I don't understand this part. Is this the probability a given point in parameter space being an optima (min or max)? Is this the probability of a point, given that it is a critical or near-critical point, being an optima?

Instead of hills or valleys, it seems like the common argument is in favor of most critical points in deep neural networks being saddle points, and a fair amount of analysis has gone into what to do about that.

This paper argues that the issue is saddle points https://arxiv.org/pdf/1406.2572.pdf but given how it's been three years and those methods have not been widely adopted, I don't think it's really that much of an issue.

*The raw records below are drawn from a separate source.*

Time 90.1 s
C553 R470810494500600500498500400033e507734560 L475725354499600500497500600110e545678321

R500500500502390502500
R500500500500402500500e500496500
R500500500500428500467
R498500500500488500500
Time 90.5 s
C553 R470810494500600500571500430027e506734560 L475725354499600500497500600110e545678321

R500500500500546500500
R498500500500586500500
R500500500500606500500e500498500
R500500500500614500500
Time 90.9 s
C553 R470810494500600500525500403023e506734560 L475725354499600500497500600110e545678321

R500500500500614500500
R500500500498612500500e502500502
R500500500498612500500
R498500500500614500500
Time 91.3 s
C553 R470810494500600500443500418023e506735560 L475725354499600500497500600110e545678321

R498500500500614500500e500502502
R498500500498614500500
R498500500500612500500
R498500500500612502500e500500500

Most of how modern gradient descent is accomplished (e.g. momentum) tends to steamroll over a lot of these problems. Distill has a beautiful set of interactive explanations on how and why momentum affects the gradient descent process here: https://distill.pub/2017/momentum/ I'd highly recommend checking it out.

Additionally, for many deep neural network problems we explicitly don't want the global optima! This usually corresponds to dramatically overfitting the training distribution/dataset.

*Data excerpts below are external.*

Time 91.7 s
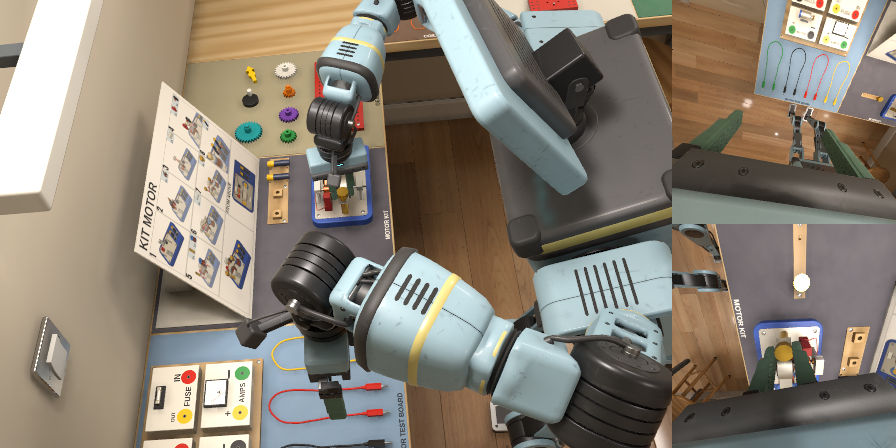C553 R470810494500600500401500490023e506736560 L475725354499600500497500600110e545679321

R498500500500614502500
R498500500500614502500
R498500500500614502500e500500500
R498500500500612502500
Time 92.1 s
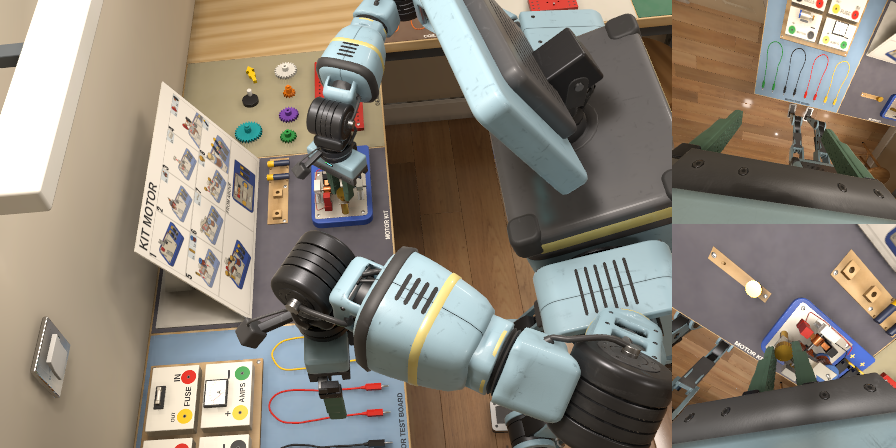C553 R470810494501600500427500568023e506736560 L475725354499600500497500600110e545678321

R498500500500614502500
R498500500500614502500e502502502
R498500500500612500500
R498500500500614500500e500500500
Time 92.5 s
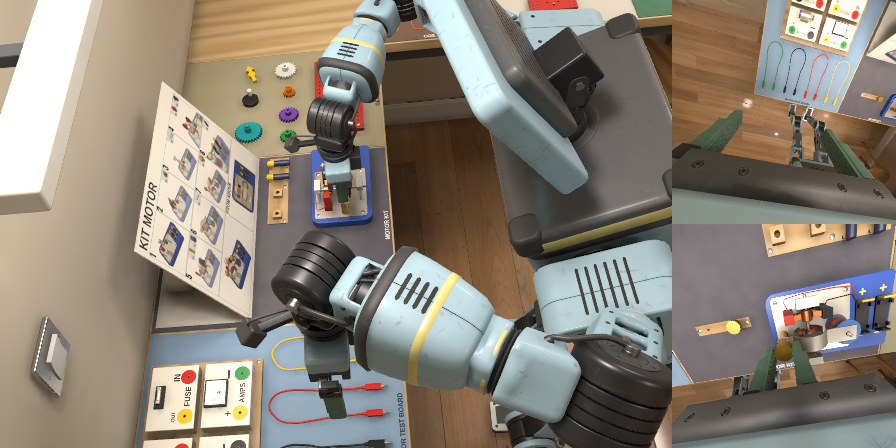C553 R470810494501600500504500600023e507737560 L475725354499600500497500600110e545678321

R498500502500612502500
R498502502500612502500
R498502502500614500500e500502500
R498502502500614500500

For what it's worth I found the "re-implement backprop" to be extremely useful in developing a gears-level model of what was going on under the hood.

Andre Karpathy's "A Hacker's Guide to Neural Networks" is really good, and I think focuses on getting a good intuitive understanding of what's going on: https://karpathy.github.io/neuralnets/

I've also found Coursera and other MOOCs in the past somewhat watered down, but YMMV.